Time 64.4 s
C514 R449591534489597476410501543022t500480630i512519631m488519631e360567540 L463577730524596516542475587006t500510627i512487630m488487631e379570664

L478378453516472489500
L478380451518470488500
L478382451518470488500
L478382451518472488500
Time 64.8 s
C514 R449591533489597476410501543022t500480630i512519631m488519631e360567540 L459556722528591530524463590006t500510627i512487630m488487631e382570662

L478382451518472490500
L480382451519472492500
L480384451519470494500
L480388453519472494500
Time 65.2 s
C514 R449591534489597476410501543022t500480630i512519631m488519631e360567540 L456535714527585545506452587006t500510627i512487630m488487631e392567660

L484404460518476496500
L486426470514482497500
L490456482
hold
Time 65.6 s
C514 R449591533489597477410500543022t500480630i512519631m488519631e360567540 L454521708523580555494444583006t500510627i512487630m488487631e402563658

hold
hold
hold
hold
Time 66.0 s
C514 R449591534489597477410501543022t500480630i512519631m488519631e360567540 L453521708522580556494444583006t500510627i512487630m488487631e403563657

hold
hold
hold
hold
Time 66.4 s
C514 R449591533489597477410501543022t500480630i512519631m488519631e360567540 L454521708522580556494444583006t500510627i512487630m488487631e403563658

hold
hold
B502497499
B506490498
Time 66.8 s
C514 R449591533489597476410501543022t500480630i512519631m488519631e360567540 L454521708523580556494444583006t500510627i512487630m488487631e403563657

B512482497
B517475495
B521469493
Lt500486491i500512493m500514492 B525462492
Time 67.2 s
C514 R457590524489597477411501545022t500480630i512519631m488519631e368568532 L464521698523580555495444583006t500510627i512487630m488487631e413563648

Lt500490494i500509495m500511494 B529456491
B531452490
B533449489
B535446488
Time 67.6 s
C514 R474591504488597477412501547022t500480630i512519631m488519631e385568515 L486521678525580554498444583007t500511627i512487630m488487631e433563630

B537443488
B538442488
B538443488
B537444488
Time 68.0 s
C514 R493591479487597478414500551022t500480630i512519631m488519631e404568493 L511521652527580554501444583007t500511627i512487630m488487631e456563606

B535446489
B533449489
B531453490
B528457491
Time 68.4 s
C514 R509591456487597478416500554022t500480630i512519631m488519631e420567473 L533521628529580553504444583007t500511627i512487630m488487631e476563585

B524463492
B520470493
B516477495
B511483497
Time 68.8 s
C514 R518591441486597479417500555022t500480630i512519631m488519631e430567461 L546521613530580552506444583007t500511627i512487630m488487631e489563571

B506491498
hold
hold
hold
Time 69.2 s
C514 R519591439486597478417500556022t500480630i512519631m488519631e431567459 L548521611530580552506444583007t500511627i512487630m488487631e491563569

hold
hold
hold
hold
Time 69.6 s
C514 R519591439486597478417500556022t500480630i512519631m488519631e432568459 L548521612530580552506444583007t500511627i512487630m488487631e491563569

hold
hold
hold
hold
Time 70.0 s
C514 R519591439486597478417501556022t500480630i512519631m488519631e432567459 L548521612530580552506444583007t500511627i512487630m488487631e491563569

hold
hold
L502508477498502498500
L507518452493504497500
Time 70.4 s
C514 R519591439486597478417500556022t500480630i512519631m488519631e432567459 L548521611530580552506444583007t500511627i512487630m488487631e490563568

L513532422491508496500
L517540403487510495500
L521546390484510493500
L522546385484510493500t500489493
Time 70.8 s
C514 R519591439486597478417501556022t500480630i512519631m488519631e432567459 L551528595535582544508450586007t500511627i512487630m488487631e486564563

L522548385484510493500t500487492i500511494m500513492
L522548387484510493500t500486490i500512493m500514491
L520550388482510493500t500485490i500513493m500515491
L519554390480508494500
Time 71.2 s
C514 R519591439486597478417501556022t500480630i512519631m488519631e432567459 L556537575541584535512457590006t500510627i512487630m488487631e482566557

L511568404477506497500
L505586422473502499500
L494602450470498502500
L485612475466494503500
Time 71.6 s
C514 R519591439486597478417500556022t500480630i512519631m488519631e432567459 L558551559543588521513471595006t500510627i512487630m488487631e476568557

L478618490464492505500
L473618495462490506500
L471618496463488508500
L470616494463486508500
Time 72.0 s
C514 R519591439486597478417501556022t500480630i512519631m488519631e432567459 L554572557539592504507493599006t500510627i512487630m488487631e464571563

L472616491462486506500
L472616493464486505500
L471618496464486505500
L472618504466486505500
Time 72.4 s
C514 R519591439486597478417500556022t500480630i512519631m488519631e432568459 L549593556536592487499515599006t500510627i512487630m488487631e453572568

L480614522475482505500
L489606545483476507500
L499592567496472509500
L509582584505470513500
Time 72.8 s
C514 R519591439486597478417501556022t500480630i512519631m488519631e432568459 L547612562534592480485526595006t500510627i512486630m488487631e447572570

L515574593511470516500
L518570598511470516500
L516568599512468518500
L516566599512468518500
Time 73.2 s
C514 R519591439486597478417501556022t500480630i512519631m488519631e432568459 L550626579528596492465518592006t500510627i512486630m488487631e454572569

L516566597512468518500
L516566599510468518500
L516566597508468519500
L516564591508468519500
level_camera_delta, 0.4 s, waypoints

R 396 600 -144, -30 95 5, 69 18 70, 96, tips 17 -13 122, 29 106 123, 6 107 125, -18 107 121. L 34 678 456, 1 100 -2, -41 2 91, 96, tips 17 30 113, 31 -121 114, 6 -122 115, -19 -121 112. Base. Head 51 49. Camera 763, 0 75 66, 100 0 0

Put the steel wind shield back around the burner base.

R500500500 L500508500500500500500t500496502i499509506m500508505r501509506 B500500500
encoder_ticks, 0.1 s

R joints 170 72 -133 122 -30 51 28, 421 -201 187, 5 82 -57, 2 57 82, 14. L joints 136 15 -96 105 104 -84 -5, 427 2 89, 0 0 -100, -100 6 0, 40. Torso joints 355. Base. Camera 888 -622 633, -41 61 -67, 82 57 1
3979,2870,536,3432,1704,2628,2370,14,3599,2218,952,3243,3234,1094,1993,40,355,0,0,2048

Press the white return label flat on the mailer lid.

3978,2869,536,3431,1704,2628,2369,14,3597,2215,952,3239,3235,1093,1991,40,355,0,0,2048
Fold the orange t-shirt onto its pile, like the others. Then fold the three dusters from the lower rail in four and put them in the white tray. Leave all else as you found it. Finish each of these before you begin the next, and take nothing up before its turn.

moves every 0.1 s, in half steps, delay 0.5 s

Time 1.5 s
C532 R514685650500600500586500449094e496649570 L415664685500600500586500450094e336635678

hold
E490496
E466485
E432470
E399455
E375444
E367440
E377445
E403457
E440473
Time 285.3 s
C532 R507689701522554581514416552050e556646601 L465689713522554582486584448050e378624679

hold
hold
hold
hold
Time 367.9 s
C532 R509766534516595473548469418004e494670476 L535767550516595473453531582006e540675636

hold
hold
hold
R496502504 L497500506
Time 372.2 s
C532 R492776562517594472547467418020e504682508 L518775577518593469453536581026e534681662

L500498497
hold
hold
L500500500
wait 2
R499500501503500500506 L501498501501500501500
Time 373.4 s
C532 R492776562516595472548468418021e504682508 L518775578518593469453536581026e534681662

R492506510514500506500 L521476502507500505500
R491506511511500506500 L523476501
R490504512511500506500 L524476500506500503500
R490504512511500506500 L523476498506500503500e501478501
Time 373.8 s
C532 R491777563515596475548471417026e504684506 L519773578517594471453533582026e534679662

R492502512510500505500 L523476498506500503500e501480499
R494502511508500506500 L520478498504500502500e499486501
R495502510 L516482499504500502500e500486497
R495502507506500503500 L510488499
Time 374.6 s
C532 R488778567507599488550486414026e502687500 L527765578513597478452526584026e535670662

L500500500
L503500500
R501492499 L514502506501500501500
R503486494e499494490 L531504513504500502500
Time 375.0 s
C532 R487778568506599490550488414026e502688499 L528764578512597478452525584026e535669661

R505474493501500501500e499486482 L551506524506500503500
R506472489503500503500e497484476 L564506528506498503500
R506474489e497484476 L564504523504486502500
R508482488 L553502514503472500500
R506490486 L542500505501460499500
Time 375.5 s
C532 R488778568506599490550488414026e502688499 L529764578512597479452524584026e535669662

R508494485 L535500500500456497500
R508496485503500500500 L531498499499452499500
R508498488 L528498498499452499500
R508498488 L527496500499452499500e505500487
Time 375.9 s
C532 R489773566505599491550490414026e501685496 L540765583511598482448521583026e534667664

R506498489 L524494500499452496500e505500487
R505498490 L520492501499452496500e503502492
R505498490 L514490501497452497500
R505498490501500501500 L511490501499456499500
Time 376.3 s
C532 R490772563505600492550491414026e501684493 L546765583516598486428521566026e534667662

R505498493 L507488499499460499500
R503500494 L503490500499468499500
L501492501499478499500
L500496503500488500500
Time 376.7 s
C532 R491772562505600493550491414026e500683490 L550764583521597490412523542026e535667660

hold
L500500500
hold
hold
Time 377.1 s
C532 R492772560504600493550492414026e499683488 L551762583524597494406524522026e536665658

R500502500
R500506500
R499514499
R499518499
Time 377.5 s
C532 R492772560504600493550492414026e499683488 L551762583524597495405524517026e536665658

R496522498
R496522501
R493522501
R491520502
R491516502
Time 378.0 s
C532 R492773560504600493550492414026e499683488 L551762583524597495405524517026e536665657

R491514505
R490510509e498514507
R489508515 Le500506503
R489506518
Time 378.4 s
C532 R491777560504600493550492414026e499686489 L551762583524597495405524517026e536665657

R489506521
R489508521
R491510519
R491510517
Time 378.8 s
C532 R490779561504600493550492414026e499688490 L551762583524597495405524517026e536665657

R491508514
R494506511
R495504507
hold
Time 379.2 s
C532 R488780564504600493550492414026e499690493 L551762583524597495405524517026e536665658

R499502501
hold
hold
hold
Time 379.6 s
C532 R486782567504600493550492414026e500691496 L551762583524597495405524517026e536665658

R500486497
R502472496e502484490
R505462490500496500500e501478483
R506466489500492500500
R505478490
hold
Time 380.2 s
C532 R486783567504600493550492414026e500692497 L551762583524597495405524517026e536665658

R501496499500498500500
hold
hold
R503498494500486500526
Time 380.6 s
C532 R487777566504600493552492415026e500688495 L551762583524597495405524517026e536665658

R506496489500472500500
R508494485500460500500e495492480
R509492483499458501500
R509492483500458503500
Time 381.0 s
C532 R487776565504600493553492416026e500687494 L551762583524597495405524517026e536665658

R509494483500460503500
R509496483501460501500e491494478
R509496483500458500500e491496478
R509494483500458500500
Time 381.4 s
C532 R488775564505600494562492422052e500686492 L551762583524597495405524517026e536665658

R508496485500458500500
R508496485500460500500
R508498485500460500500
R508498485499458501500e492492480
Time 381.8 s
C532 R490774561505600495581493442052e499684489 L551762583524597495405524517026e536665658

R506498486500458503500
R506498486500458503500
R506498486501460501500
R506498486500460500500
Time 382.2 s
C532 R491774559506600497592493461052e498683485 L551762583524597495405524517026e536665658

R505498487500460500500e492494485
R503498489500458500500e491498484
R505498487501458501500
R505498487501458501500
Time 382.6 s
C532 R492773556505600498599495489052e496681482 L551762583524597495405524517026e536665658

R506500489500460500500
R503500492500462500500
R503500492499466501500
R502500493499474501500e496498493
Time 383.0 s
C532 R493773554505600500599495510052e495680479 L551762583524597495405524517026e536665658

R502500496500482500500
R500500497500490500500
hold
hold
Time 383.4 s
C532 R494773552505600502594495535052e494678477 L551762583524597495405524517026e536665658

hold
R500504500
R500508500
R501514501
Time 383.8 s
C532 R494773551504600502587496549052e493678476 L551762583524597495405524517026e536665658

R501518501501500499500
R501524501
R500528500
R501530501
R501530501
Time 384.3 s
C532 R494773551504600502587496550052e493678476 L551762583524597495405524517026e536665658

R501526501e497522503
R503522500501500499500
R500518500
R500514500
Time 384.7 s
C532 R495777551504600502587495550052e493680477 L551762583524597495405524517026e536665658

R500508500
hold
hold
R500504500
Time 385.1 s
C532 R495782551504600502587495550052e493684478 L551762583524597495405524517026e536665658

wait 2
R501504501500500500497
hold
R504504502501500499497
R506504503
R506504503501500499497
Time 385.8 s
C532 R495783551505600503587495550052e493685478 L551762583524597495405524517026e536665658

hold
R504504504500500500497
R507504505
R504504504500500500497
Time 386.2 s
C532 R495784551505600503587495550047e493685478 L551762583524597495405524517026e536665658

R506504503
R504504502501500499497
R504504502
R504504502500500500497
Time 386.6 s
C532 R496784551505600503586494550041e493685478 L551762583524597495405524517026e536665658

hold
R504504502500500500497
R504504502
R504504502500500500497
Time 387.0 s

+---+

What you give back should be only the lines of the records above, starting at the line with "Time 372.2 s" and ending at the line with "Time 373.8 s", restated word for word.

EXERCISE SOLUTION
Time 372.2 s
C532 R492776562517594472547467418020e504682508 L518775577518593469453536581026e534681662

L500498497
hold
hold
L500500500
wait 2
R499500501503500500506 L501498501501500501500
Time 373.4 s
C532 R492776562516595472548468418021e504682508 L518775578518593469453536581026e534681662

R492506510514500506500 L521476502507500505500
R491506511511500506500 L523476501
R490504512511500506500 L524476500506500503500
R490504512511500506500 L523476498506500503500e501478501
Time 373.8 s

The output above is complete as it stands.